3.2 Automatic salient ROI selection for FPDS computation
|ROI||Frequency ()||ROI||Frequency ()|
|name||[Left | Right]||name||[Left | Right]|
|isthmuscingulate||100.00 | 99.65||fusiform||24.29 | 0.53|
|precuneus||100.00 | 83.88||medialorbitofrontal||12.76 | 10.29|
|inferiortemporal||99.82 | 83.35||superiorfrontal||14.29 | 5.94|
|posteriorcingulate||96.12 | 85.06||superiortemporal||11.94 | 5.24|
|middletemporal||99.35 | 80.71||lateralorbitofrontal||12.18 | 2.24|
|inferiorparietal||99.18 | 64.94||superiorparietal||11.41 | 3.00|
|supramarginal||67.41 | 26.06||parsopercularis||9.88 | 1.06|
|entorhinal||57.94 | 32.53||temporalpole||9.35 | 0.18|
|hippocampus||47.82 | 32.00||rostralanteriorcingulate||5.18 | 0.00|
|bankssts||27.76 | 15.82||frontalpole||0.82 | 0.82|
|rostralmiddlefrontal||24.94 | 17.18||caudate||0.71 | 0.00|
|amygdala||22.18 | 17.29||parstriangularis||0.35 | 0.00|
|parahippocampal||28.00 | 10.06||parsorbitalis||0.18 | 0.00|
|caudalmiddlefrontal||22.76 | 13.18|
The feature selection phase of the ensemble classification model training identified several ROIs that contained strong discriminatory FDG uptake information useful for separating the DAT- and DAT+ classes. Specifically, each of the individual classifiers in the ensemble model automatically selected a set of most discriminative ROIs from which the multi-scale patch-wise FDG-PET SUVR features were taken and used to compute the FPDS. In Table 3, selection frequencies of the ROIs chosen by the classifier ensemble are listed.
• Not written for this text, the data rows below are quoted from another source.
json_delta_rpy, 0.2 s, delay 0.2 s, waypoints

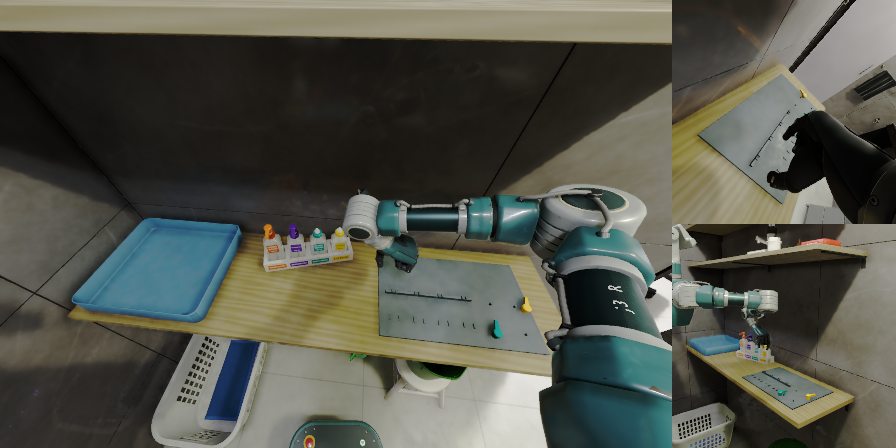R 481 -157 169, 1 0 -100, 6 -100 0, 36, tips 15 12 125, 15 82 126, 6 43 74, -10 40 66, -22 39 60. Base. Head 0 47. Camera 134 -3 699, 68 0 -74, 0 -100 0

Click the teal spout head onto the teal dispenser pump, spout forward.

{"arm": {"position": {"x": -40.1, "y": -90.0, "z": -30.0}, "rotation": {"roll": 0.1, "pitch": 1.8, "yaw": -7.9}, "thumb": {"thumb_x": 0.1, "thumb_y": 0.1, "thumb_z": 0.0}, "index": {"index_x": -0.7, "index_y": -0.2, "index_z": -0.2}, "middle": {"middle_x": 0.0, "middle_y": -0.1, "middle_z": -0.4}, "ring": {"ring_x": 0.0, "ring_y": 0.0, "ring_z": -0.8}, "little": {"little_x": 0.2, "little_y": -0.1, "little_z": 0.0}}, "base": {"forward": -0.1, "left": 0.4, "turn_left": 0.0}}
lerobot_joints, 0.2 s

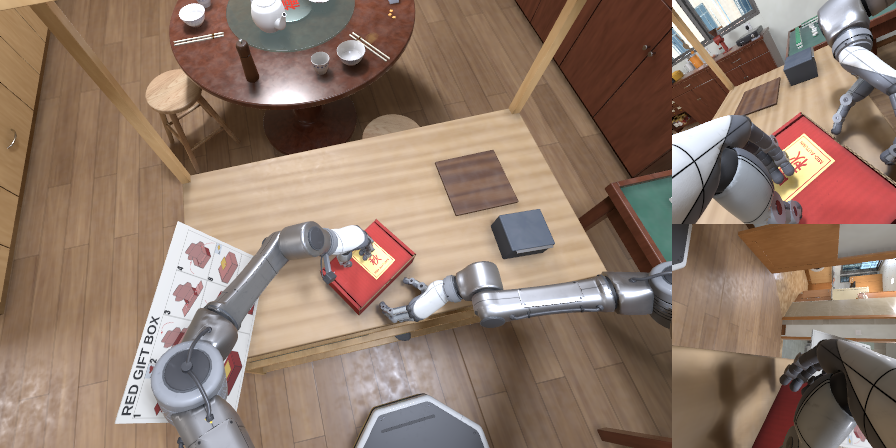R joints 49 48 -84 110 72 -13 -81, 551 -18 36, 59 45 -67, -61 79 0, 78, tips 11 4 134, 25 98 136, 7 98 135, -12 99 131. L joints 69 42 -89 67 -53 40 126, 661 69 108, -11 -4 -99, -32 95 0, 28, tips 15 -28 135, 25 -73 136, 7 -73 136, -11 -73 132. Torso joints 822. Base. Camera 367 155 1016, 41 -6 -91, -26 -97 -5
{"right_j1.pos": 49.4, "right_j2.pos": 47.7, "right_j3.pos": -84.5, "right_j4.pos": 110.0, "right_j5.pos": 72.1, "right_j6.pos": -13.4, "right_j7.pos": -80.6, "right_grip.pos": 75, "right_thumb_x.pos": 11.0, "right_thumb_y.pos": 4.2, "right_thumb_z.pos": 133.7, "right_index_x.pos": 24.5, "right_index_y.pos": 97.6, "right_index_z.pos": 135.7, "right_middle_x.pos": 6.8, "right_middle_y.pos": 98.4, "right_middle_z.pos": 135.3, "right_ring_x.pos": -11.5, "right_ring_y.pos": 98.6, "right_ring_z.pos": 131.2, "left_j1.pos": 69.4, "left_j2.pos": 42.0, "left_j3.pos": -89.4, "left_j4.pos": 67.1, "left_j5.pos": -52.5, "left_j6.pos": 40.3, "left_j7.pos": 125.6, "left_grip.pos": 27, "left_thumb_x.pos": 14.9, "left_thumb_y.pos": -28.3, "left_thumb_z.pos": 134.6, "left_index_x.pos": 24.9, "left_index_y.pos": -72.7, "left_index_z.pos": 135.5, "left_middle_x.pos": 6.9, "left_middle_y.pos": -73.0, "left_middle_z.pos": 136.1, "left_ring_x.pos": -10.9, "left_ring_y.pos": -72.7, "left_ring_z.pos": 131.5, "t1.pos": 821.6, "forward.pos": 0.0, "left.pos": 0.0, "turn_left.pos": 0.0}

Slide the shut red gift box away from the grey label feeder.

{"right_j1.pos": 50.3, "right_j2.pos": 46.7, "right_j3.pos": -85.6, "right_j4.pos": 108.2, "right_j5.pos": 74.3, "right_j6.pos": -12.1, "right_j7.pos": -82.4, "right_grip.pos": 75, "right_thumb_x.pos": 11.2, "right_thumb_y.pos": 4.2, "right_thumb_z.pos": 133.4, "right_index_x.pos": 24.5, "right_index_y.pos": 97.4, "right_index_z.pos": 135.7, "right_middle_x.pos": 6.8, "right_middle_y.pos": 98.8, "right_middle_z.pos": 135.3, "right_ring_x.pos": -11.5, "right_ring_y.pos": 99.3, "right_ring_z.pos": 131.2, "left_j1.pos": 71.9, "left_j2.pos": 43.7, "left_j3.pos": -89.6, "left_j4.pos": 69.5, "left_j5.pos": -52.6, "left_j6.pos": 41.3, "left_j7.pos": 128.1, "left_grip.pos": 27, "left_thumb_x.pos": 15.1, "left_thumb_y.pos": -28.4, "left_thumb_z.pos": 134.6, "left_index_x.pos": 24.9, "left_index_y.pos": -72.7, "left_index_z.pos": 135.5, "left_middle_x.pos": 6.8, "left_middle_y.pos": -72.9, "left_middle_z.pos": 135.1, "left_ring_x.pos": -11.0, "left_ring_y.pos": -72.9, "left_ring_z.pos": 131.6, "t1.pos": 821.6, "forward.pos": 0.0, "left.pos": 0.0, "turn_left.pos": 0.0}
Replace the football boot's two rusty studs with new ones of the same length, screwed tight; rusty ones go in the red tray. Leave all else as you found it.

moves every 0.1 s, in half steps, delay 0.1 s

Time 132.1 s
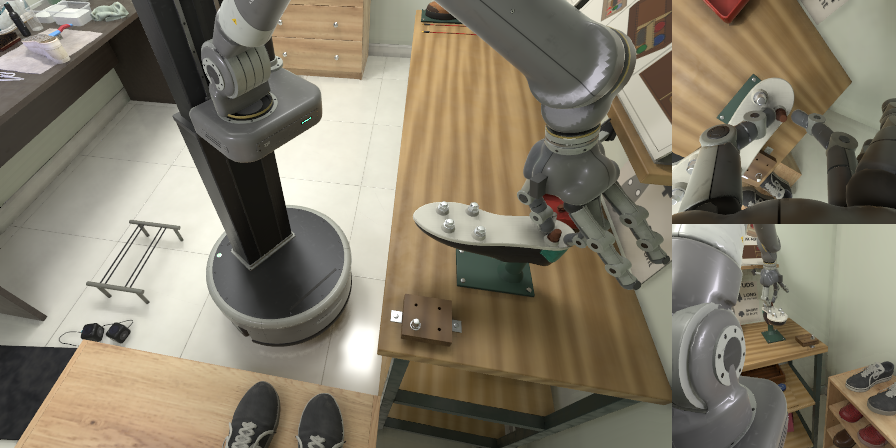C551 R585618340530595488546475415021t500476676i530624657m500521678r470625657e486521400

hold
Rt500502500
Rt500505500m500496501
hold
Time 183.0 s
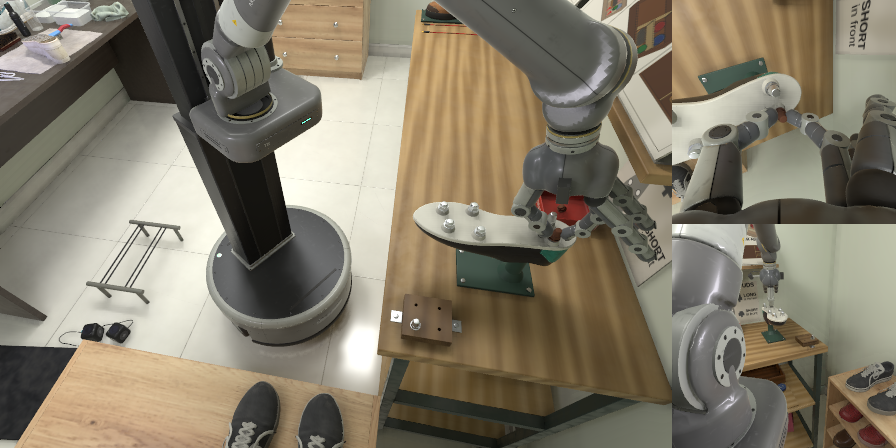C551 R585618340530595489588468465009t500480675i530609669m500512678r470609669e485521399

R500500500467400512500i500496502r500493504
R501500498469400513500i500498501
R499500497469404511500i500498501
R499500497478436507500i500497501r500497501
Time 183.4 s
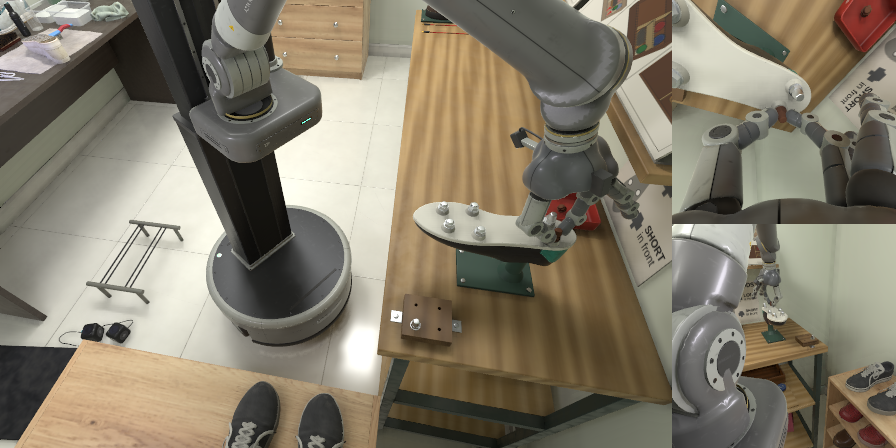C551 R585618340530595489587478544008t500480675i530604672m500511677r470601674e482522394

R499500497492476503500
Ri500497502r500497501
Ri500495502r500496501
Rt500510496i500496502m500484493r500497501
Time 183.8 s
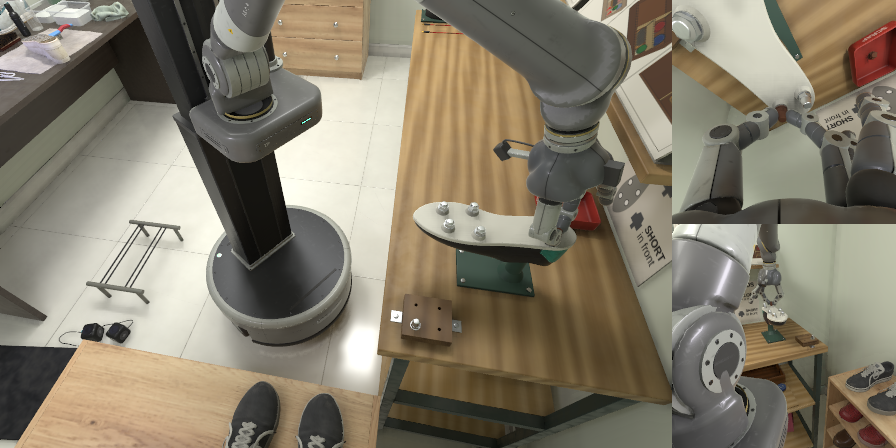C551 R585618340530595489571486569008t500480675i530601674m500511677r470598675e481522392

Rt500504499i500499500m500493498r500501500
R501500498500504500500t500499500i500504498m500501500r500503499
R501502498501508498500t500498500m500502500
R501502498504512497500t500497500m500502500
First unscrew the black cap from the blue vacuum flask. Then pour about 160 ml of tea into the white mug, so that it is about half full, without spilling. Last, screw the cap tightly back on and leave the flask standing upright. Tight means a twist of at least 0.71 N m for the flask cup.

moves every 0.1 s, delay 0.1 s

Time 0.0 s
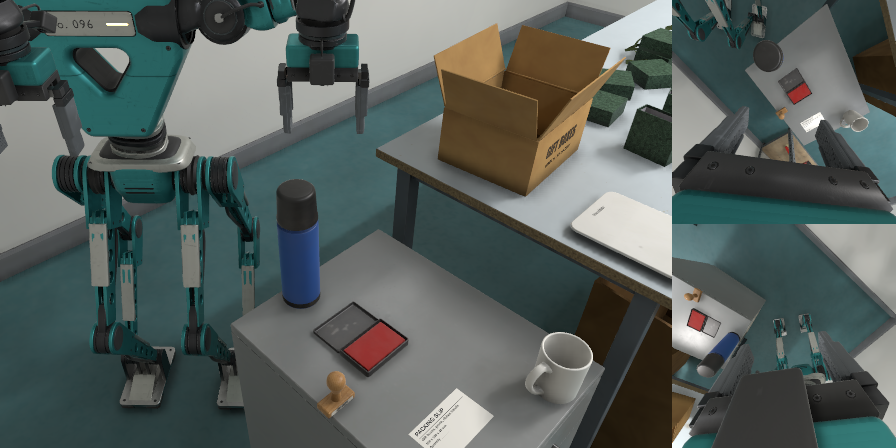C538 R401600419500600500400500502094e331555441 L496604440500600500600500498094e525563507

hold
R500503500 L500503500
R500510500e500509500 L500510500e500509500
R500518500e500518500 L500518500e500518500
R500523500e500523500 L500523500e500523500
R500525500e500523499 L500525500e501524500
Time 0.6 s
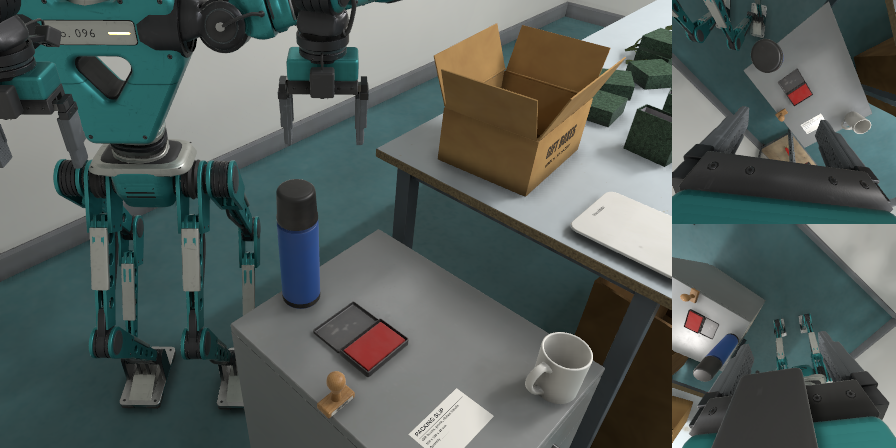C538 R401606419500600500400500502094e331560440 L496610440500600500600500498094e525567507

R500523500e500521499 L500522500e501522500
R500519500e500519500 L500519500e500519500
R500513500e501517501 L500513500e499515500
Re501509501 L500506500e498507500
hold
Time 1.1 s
The selection frequency of a ROI is defined as the fraction of the classifiers in the ensemble that chose the particular ROI. Interestingly, ROIs from the left hemisphere exhibited much higher selection frequencies compared to the corresponding right hemisphere ROIs. Further, the cortical ROIs had far greater selection frequencies than the subcortical ROIs. In particular, the isthmus and posterior parts of the cingulate gyrus, the precuneus and the inferior and middle temporal gyri had very high (>90%) total (left and right averaged) selection frequencies.